(Bloomberg View) — No issue has aroused more partisan passion over the past six years than the Affordable Care Act (ACA), the package created from the signing of the Patient Protection and Affordable Care Act of 2010 (PPACA) and the Health Care and Education Reconciliation Act of 2010 (HCERA). Yet the law is playing only a secondary role in the U.S. elections.
Sure, Republican presidential candidates cater to their base by vowing to repeal and replace Obamacare, and on the Democratic side, Sen. Bernie Sanders of Vermont promises to replace it with a government-run universal coverage system.
But it doesn't dominate the dialogue and isn't a top priority on either side. Among the most embattled Senate Republican incumbents, the campaign websites of New Hampshire's Kelly Ayotte, Mark Kirk of Illinois or Ron Johnson of Wisconsin barely mention the ACA. An exception is Pat Toomey of Pennsylvania.
The explanation may be that for all its controversy and imperfections, the sweeping law has taken hold. "This is in the fabric of the nation," says Health and Human Services (HHS) Secretary Sylvia Mathews Burwell.
To be sure, the presidential election outcome will be a determinant of whether Obamacare is reshaped, bolstered or downsized.

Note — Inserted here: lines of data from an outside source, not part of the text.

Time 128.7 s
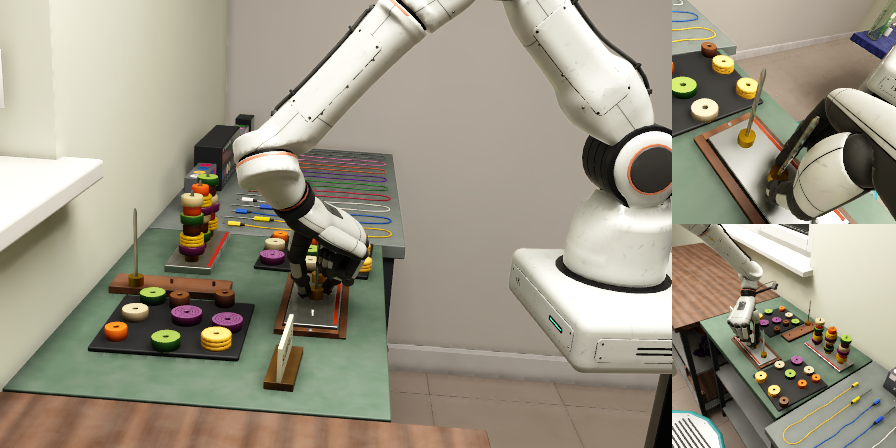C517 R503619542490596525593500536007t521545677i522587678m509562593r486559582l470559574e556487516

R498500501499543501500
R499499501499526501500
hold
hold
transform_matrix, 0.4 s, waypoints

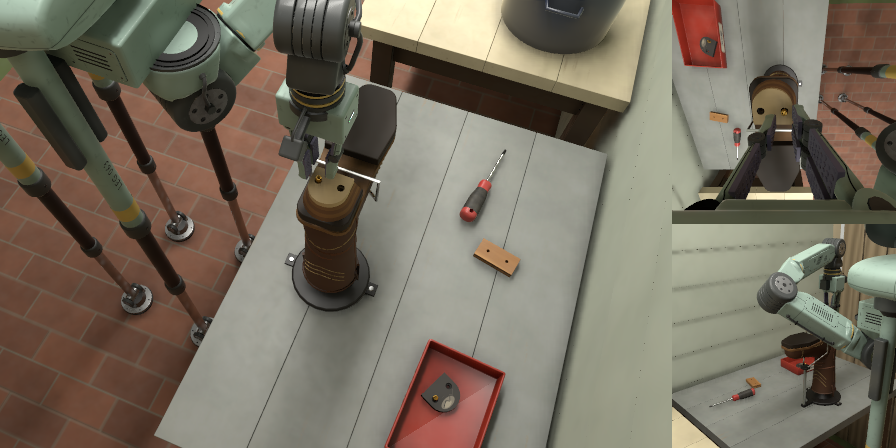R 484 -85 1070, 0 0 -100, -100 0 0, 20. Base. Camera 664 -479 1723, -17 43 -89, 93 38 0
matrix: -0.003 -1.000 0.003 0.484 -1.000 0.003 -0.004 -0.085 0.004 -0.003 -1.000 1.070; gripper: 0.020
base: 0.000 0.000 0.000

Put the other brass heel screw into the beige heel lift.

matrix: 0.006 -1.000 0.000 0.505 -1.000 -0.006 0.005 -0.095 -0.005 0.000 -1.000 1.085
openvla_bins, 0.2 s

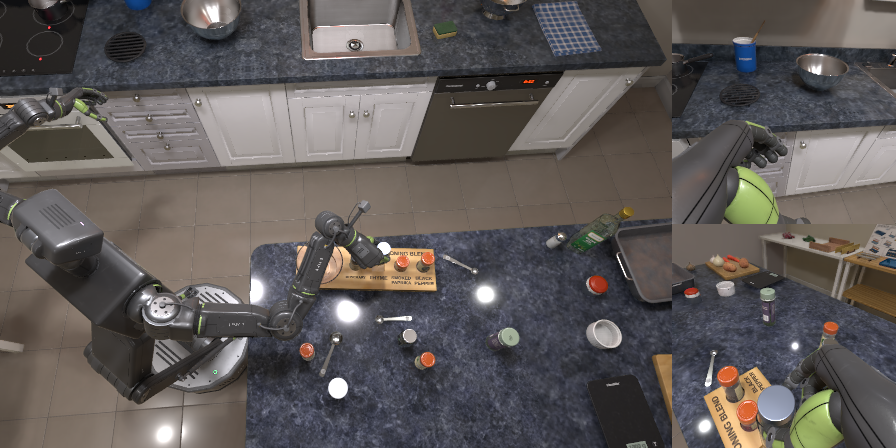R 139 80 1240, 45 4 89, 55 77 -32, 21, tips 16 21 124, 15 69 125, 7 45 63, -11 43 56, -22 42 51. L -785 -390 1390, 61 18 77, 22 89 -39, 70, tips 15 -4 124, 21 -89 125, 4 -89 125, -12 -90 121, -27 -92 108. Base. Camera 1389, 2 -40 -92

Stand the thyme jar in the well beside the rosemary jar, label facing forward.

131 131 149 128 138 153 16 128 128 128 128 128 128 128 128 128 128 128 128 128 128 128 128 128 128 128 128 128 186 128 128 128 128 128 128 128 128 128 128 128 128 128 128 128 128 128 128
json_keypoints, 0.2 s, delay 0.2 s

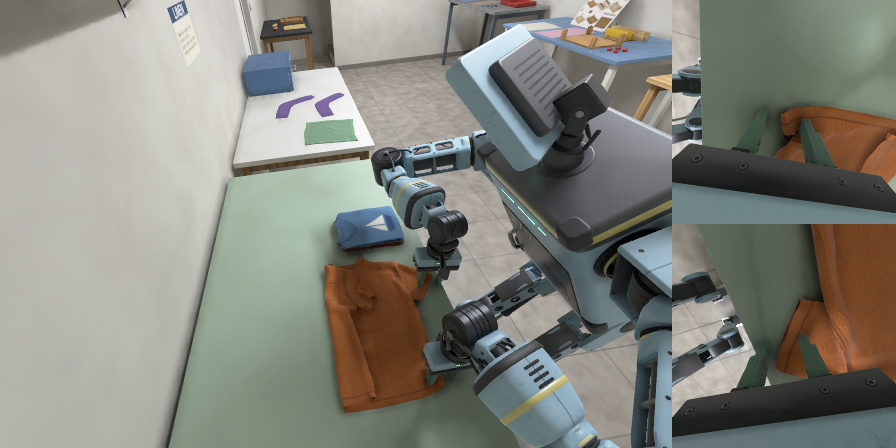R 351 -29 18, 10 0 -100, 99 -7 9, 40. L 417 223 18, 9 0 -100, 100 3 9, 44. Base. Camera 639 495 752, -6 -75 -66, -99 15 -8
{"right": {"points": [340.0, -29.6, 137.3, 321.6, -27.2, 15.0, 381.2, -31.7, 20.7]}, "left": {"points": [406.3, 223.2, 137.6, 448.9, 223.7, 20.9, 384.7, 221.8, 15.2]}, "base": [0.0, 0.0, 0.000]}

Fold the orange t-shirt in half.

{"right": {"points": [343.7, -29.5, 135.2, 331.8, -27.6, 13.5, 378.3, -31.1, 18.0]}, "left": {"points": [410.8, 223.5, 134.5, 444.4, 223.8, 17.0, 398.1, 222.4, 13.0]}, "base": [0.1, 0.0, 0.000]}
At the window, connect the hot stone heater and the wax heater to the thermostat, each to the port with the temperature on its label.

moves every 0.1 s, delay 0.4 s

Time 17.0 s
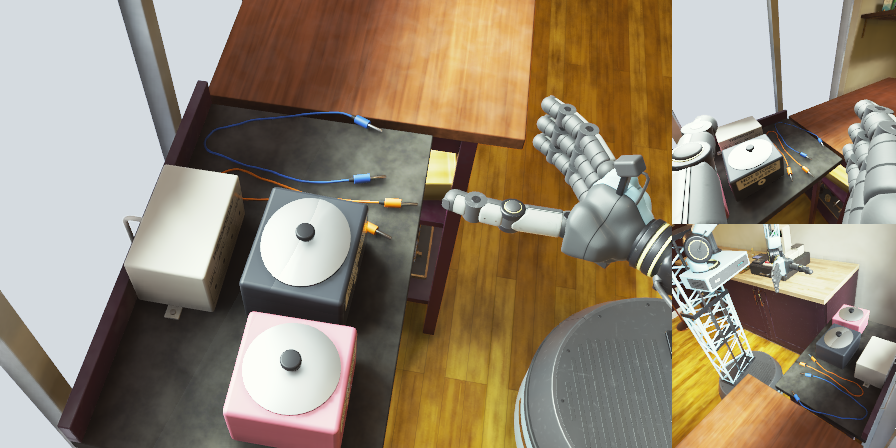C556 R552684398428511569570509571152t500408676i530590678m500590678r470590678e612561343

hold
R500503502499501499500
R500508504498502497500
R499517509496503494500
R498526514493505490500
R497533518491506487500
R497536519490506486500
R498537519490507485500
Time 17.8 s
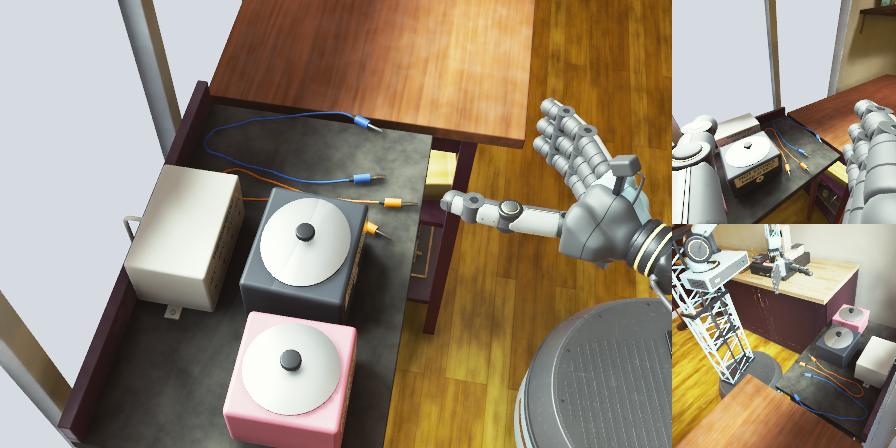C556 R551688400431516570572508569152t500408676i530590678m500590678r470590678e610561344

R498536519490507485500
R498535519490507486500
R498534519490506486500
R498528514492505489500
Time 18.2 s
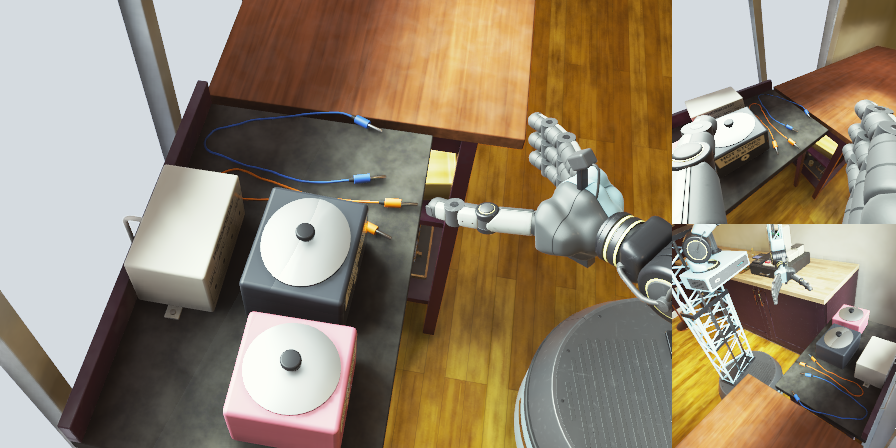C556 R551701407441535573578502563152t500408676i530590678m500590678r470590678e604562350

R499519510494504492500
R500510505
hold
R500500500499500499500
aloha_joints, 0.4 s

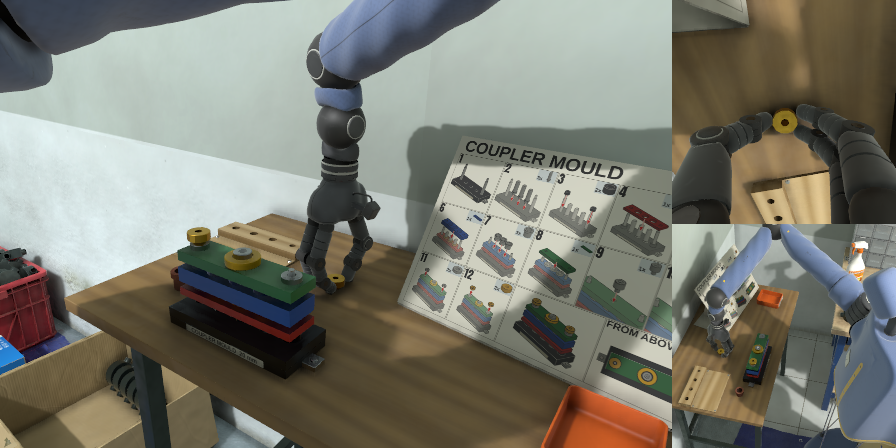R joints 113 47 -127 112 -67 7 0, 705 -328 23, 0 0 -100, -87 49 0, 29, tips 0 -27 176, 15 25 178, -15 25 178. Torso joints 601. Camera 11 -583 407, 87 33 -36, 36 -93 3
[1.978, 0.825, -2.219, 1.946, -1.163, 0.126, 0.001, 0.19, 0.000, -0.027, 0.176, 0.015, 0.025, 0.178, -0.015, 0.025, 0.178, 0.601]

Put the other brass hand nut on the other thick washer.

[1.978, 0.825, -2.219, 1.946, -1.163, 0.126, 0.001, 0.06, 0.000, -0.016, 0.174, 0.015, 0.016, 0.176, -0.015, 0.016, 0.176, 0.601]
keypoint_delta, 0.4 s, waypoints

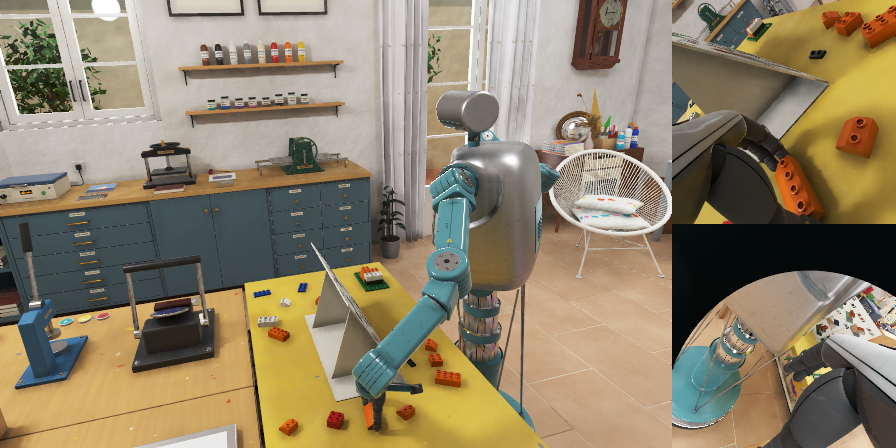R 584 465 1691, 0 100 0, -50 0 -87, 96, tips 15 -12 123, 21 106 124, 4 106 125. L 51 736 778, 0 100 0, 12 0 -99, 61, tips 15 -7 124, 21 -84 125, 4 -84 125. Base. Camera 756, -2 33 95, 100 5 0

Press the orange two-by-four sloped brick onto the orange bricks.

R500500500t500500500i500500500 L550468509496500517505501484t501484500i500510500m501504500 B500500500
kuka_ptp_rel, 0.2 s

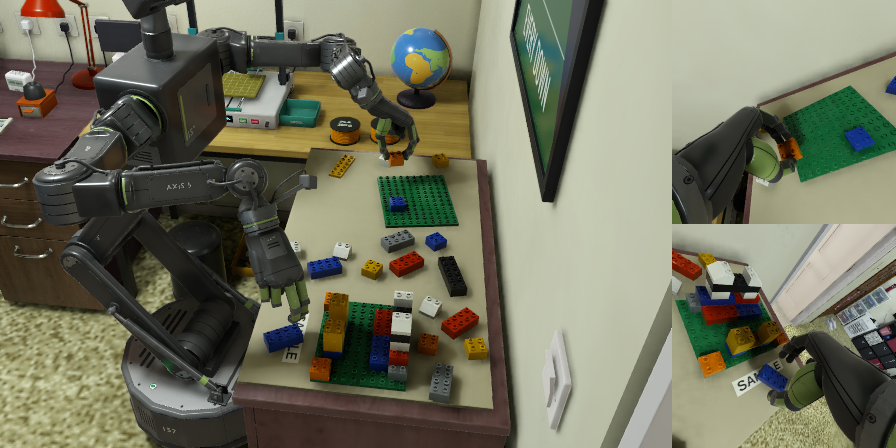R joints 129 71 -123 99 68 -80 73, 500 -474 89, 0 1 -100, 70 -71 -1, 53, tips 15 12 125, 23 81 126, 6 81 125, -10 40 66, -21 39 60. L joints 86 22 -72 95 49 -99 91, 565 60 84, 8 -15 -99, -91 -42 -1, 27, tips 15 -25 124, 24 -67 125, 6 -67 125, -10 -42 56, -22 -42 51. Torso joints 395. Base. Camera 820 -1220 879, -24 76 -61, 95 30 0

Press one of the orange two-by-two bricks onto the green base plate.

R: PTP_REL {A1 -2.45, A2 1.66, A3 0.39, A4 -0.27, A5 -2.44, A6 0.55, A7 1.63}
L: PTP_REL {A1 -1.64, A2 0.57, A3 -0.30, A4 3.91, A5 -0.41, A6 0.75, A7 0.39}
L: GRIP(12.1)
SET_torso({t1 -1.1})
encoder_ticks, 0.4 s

But even some skeptics acknowledge that its numbers are rather impressive. About 20 million more Americans now have health insurance than before the law was enacted in 2010; in the last enrollment period on the health care exchanges, 12.7 million signed up, almost 40 percent were newcomers. The expansion of Medicaid for the poor is making a mark.
Millions of Americans with pre-existing conditions no longer can be denied coverage; kids can stay on their parents' plans until age 26, and health care inflation is the lowest in years.
Burwell, in an interview, noted that there are a lot of less-known successes, such as a sharp reduction in patient harm at hospitals. She acknowledges challenges, which she put in "three buckets": reforming the health-care delivery system to encourage quality, not quantity, of care; addressing a few places where markets still are broken such as Alaska, and making technical fixes to so the law works a little better.
Critics find more. Premiums have soared this year in a number of states. Congress, in a bipartisan move, postponed and is threatening to kill a few important provisions that could create budgetary and cost-control problems; 22 states where Republicans hold sway have refused the expansion of Medicaid coverage.
In the presidential campaign, the rhetoric still can get hot. Texas Sen. Ted Cruz says the ACA is "the biggest job-killer in this country. Millions of Americans have lost their jobs." Over all, from March 2010, when the law was enacted until today, the economy has added 13.7 million jobs.)